More importantly, all 5 service providers had non-gateway IoT devices (IoT devices that are not gateways such as NAT or router) identified, including Luminati. Considering Luminati didn’t provide software for users to install on IoT devices and other services don’t even have volunteer recruitment channels identified, it is quite suspicious why those IoT devices show up as residential proxies.

The following table shows the identified devices and their vendor information.

Device type distribution of residential IP addresses used as proxies

What are those residential proxies used for?

With help from a leading security company, we got access to a realtime traffic dataset of suspicious malwares installed on users’ devices. Through precise correlation, we have identified 67 various PUPs (potentially unwanted programs) used as residential proxies, 50 of them were identified by Virustotal with multiple alarms. The following table shows top 10 PUPs and the service they belong to. You can see all 5 services got PUPs identified.

Further analysis of traffic logs show that residential IP proxies are used with a mix of legitimate and malicious purposes. Among top 1000 traffic destinations, ads accounting for 75%, searching engines for 8%, shopping for 7%, malicious websites for 5%, and social networks for 2%.

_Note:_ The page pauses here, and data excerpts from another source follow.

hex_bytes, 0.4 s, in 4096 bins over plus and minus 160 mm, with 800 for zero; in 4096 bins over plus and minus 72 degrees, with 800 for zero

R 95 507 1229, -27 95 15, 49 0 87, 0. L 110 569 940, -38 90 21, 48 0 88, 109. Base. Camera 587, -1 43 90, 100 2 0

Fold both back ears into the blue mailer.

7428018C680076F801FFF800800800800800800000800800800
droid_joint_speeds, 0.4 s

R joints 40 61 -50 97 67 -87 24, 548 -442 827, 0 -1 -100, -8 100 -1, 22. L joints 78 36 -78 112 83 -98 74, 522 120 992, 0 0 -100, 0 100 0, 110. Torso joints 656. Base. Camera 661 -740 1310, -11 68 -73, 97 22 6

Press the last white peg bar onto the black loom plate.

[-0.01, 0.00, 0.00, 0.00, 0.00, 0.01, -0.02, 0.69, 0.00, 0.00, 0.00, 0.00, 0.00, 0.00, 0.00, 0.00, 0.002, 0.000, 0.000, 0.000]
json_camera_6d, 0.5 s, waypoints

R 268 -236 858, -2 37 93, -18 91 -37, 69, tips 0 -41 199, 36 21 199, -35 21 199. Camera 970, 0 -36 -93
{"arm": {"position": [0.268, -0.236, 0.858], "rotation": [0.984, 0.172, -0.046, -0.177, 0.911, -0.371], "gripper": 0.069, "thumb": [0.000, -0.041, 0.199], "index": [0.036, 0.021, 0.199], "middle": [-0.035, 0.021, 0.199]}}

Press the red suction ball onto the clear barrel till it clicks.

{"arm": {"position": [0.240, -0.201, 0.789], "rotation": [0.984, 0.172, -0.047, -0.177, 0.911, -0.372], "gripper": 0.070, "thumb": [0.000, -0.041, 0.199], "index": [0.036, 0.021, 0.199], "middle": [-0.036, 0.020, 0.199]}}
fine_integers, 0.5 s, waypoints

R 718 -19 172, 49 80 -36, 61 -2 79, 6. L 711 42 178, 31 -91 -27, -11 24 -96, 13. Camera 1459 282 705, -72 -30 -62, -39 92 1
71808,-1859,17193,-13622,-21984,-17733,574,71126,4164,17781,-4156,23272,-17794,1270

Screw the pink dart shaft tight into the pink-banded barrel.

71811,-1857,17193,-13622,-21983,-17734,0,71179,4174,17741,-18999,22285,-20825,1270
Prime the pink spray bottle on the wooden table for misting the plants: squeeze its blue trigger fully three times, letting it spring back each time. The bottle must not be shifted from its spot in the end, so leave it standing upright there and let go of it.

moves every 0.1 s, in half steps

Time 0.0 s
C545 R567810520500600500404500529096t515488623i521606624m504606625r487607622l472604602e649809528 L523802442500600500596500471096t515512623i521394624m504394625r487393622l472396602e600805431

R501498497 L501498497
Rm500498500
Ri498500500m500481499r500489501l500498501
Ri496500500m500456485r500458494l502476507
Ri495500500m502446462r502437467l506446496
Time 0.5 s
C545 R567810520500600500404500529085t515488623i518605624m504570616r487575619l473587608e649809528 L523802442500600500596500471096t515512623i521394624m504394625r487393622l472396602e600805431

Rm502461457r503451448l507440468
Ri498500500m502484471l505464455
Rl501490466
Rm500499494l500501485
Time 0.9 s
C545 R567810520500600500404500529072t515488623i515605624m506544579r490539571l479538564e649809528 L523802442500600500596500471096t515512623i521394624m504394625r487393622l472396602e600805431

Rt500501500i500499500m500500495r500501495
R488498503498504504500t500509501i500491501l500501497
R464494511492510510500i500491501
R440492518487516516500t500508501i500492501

And, 9.36% of the destination addresses were reported to be malicious by VirusTotal (68.92% are labeled as malware sites, 29.97% being malicious sites and 2.24% being phishing sites).

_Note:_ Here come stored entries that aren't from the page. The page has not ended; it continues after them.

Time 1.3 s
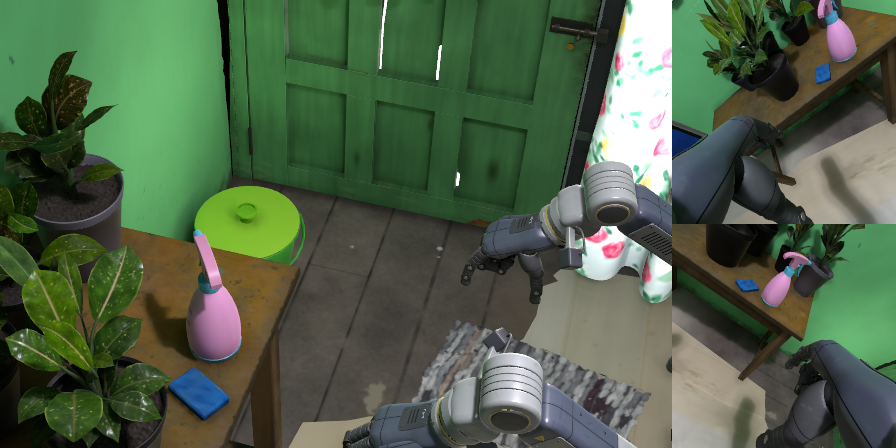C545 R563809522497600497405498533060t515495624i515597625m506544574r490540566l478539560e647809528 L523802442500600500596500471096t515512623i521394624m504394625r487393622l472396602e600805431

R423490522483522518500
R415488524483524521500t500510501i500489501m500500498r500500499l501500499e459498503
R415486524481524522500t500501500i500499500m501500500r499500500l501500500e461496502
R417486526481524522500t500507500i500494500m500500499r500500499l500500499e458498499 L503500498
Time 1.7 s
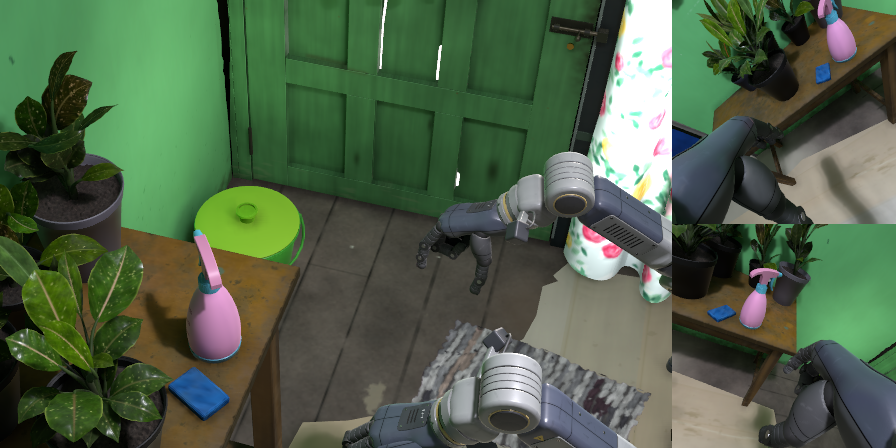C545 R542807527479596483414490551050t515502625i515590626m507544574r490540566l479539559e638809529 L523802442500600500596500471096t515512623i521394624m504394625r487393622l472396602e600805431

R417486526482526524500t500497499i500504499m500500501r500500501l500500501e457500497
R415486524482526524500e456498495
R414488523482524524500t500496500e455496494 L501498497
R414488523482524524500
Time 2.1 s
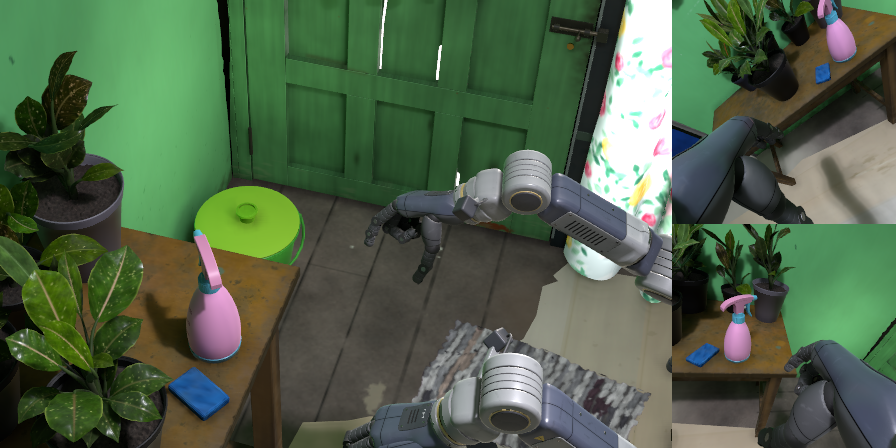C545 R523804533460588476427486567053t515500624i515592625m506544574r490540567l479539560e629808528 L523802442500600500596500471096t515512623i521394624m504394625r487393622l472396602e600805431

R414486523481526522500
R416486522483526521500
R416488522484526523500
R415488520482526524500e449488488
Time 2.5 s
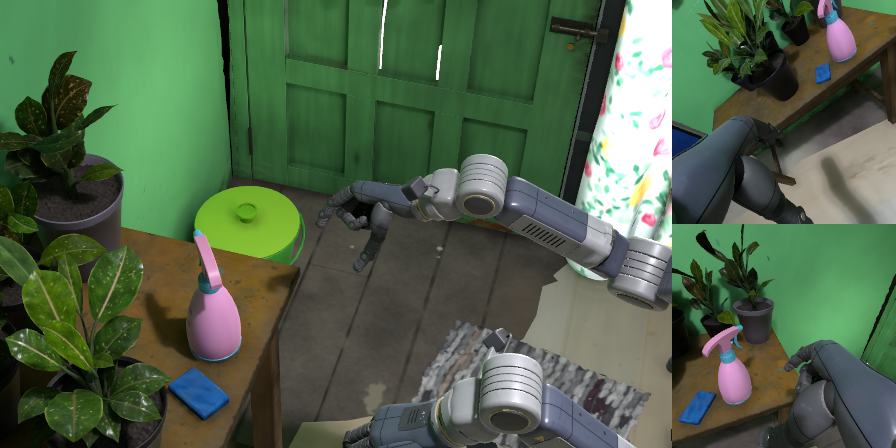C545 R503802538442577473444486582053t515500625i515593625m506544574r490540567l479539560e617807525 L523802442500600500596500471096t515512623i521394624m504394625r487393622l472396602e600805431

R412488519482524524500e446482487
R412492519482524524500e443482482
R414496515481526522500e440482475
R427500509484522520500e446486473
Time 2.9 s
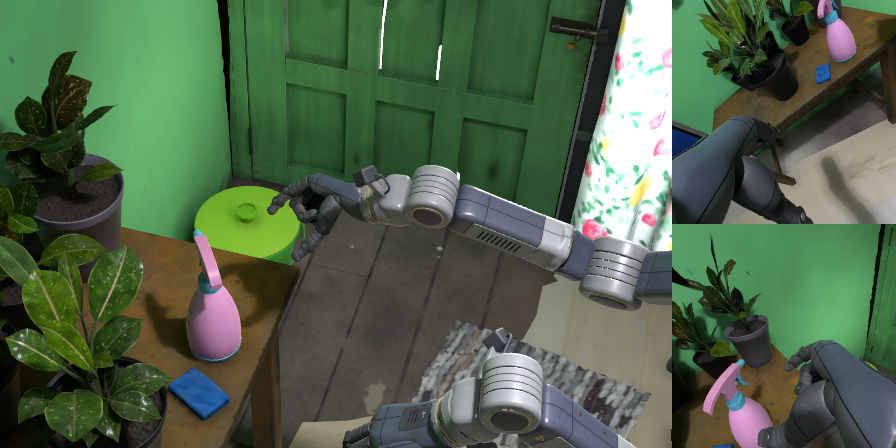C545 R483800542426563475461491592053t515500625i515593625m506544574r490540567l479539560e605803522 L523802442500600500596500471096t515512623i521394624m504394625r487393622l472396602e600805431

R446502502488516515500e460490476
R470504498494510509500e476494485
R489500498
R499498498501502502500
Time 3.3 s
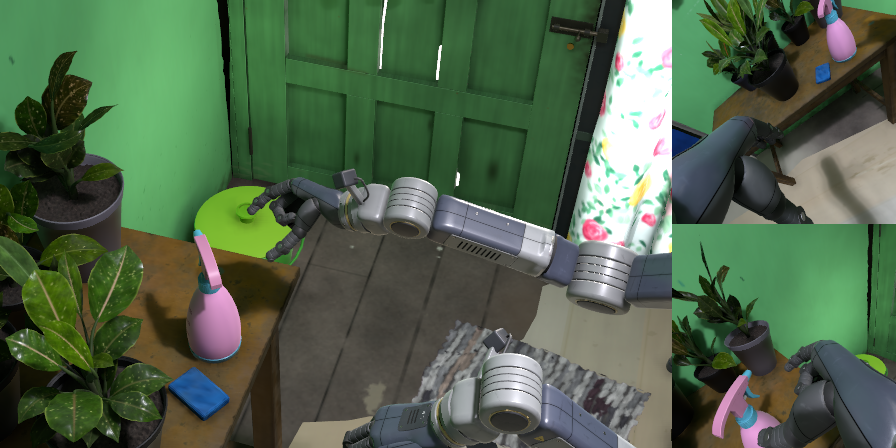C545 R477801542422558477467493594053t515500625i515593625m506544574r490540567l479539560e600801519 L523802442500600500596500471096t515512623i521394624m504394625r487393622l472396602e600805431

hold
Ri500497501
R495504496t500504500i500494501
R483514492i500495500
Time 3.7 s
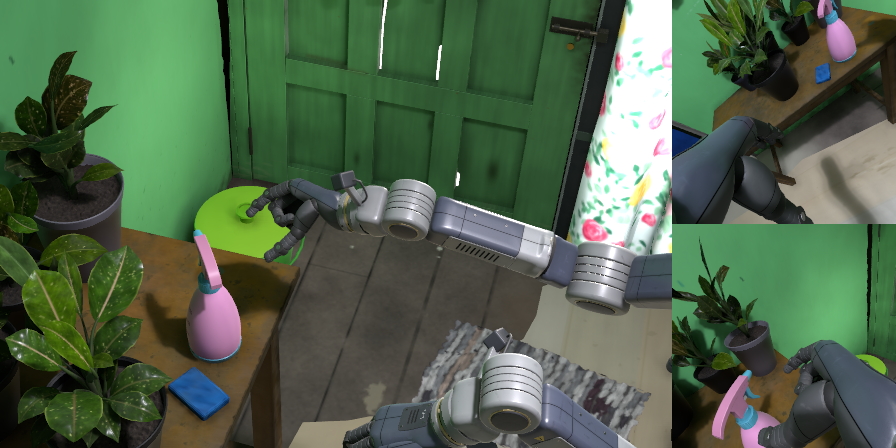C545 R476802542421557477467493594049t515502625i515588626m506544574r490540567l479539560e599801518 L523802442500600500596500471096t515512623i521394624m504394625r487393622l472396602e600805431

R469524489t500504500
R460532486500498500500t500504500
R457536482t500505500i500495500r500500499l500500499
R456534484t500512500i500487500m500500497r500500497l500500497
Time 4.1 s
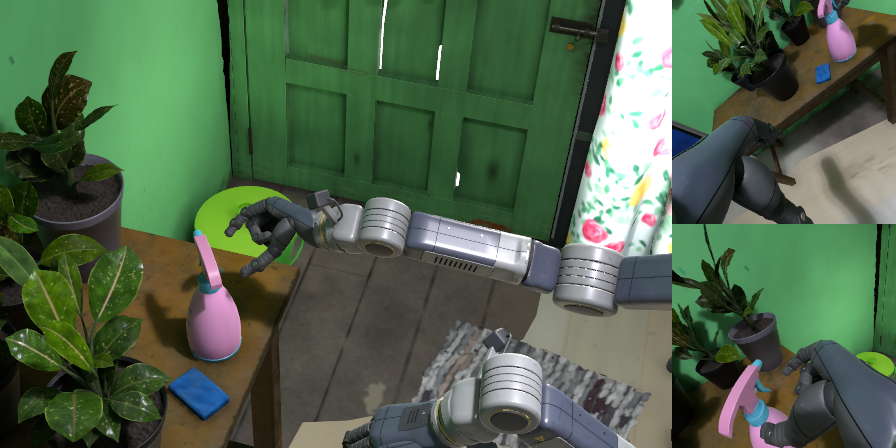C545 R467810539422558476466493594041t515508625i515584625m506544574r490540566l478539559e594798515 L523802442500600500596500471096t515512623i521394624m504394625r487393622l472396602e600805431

Top 10 PUPs and Services where they were identified. PO for Proxies Online; GS for Geosurf; IP for IAPS; LU for Luminati; PR for ProxyRack.

Other findings and implications

We also find the collusion between different services. For example, IAPS was likely to be a reseller of Luminati, while Proxies Online and Geosurf are two brands of the same company. One important indicator of those relations is the overlap of IP addresses between services, as shown below. Please refer to our paper for more evidence.

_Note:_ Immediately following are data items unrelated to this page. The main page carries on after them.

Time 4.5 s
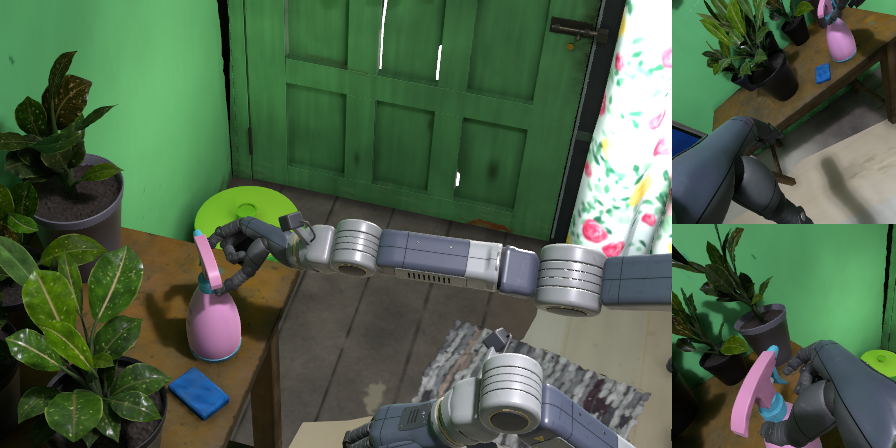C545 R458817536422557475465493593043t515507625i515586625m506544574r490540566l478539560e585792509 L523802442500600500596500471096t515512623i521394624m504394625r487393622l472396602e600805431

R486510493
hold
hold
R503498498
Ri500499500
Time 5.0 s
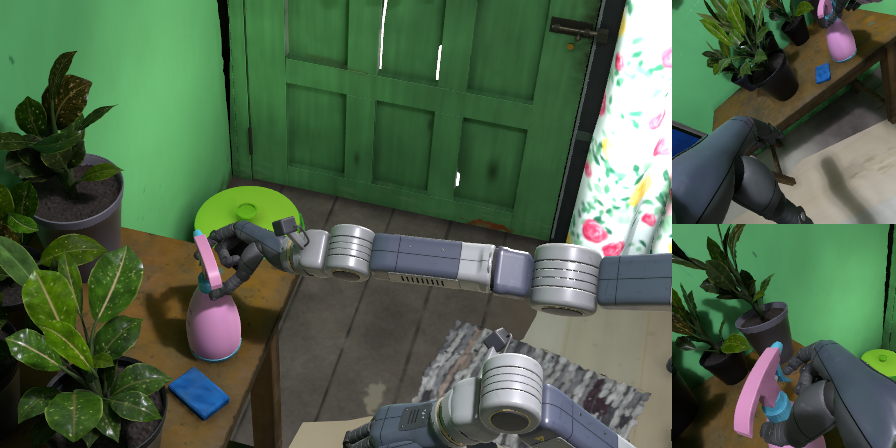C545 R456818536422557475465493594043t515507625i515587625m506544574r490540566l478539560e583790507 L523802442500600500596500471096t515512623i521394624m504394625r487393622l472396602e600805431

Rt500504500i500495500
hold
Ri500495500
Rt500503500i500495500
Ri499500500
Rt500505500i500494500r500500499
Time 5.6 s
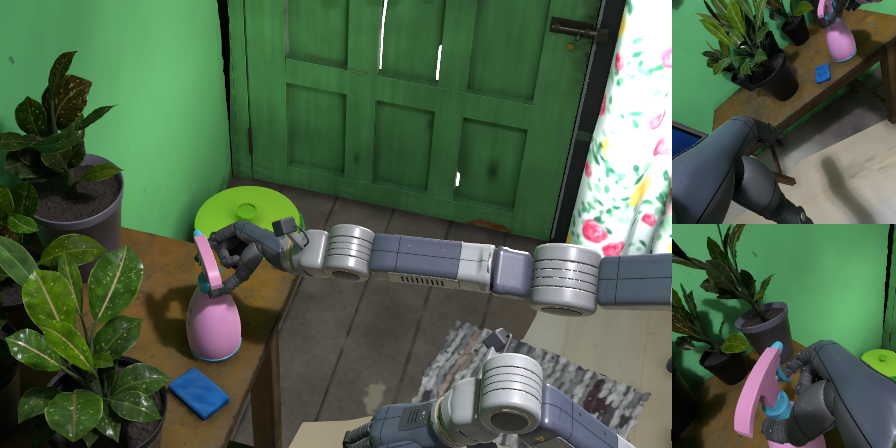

Overlap of IP addresses between different services. PO for Proxies Online; GS for Geosurf; IP for IAPS; LU for Luminati; PR for ProxyRack.

We also identified some IP addresses were blacklisted by detectors of IoT botnet campaigns on the same day when they were serving as proxies. We also found that residential proxies show different traffic pattern compared to traditional bots, which indicates new challenges for detecting them.

Conclusion

Although claiming to anonymizing customers, those services were found to have security issues residing in two aspects. One is the suspicious recruitment of such a large number of residential IP addresses, the other is the use of those services as infrastructure for malicious activities.